Among their varied responsibilities, the members of the Community collect and produce foreign and domestic intelligence, contribute to military planning, and perform espionage. The IC was established by Executive Order 12333, signed on December 4, 1981, by U.S. President Ronald Reagan.[2]

[...] Executive Order 12333 charged the IC with six primary objectives:[7]

-- Collection of information needed by the President, the National Security Council, the Secretary of State, the Secretary of Defense, and other executive branch officials for the performance of their duties and responsibilities;

-- Production and dissemination of intelligence;

-- Collection of information concerning, and the conduct of activities to protect against, intelligence activities directed against the U.S., international terrorist and/or narcotics activities, and other hostile activities directed against the U.S. by foreign powers, organizations, persons and their agents;

-- Special activities (defined as activities conducted in support of U.S. foreign policy objectives abroad which are planned and executed so that the "role of the United States Government is not apparent or acknowledged publicly", and functions in support of such activities, but which are not intended to influence United States political processes, public opinion, policies, or media and do not include diplomatic activities or the collection and production of intelligence or related support functions);

-- Administrative and support activities within the United States and abroad necessary for the performance of authorized activities and

-- Such other intelligence activities as the President may direct from time to time.

This Wikipedia link, on Executive Order 12333, including a sidebar pic of the ol' Gipper himself; whether the order text is online or not is not known, but the above points of inclusion as listed show it elastic enough to be stretched wide enough to drive a Kenworth full logging truck through with much clearance top-bottom, side-to-side.
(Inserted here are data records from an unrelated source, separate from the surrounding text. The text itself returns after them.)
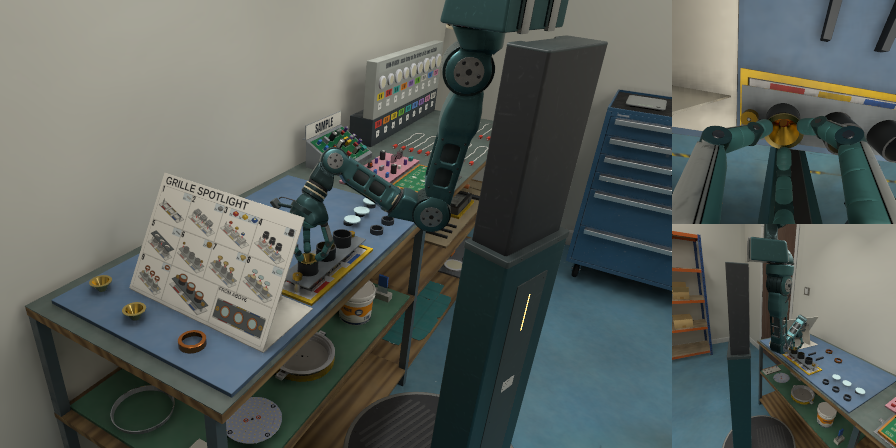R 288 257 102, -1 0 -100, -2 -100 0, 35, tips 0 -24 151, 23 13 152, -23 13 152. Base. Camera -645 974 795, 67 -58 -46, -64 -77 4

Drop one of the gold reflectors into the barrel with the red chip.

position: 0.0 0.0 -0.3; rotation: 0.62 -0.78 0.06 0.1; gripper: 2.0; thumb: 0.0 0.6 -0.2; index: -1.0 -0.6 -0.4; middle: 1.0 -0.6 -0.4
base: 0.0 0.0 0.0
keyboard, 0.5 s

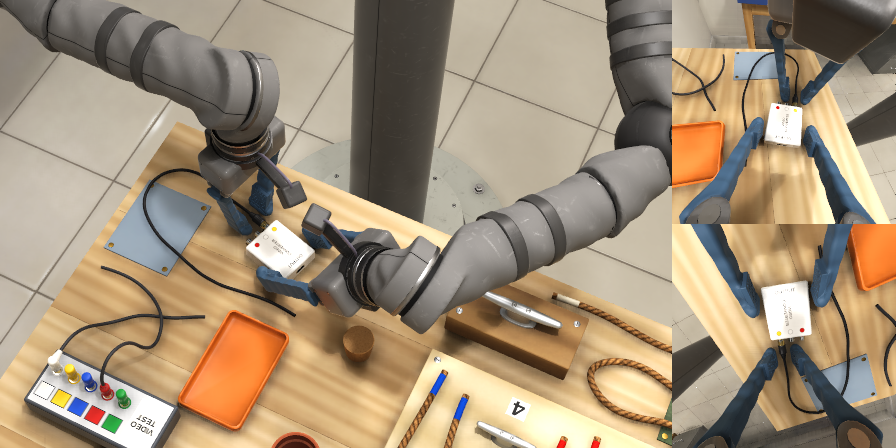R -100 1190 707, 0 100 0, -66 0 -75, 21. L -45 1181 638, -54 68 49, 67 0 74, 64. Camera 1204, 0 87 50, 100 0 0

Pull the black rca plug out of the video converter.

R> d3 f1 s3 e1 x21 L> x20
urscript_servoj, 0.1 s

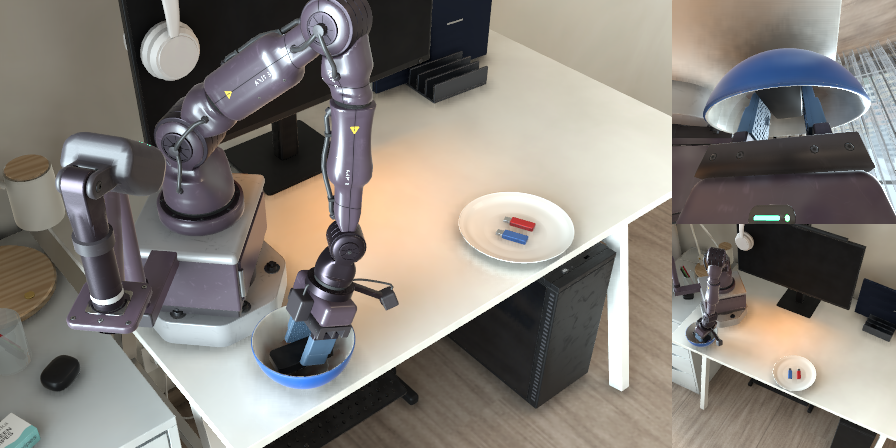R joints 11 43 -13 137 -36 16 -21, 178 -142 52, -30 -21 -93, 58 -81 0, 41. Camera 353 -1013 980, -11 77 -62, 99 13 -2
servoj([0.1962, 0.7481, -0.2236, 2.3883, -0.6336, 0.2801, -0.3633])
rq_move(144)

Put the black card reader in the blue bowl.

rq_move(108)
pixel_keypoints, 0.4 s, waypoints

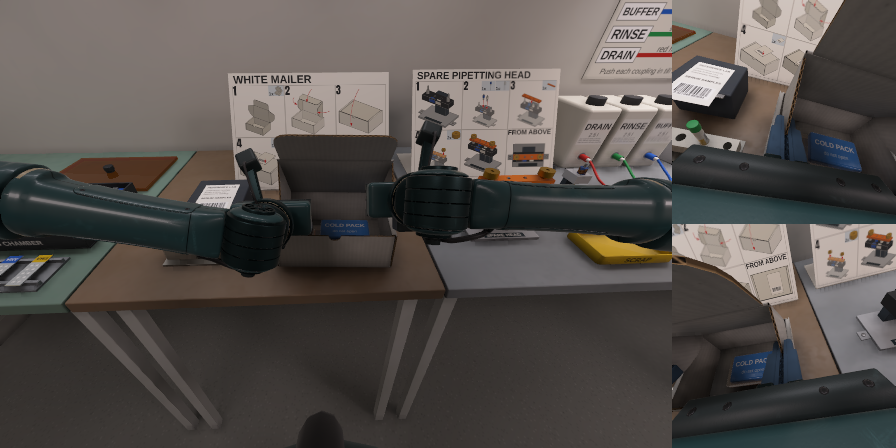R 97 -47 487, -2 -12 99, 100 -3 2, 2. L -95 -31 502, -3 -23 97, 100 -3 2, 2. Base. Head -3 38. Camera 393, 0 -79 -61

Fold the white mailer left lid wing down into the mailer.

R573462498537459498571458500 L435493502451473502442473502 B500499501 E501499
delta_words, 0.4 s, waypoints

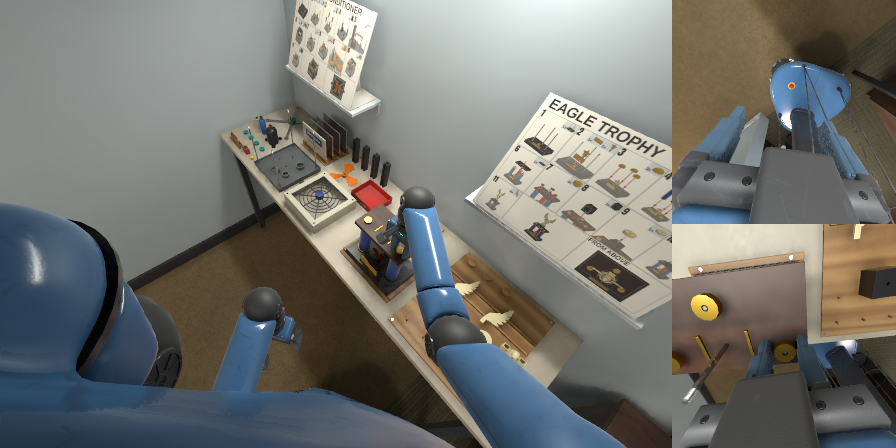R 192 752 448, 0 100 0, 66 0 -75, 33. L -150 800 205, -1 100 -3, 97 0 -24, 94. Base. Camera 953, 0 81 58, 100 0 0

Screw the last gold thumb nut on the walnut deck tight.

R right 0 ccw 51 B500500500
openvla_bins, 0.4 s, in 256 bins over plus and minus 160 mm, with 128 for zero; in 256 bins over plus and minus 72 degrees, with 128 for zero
Last bulleted item; what about a president elect; would that not be included by implication? That Logan Act stuff sure seems to be a smoke screen for "Get Flynn." As such, individual political proclivities aside, it's bogus and improper, whether you voted Trump, Clinton, Jill Stein, or otherwise; or just stayed home liking Bernie. Just bogus. Hard to see it differently.

What Romney did visiting Bibi is far, far more suspect - a candidate hunkering with a foreign head of state with an election pending - than Flynn, whose status was a to-be-appointed intelligence official designated as such by a president elect. Election over, in Flynn's case. No hunkering. No head of state. Not on foreign soil. What's your reader judgment? Romney deserves a keelhaul? Or keelhauling Flynn was improper? Is there any "Clintonian" third way?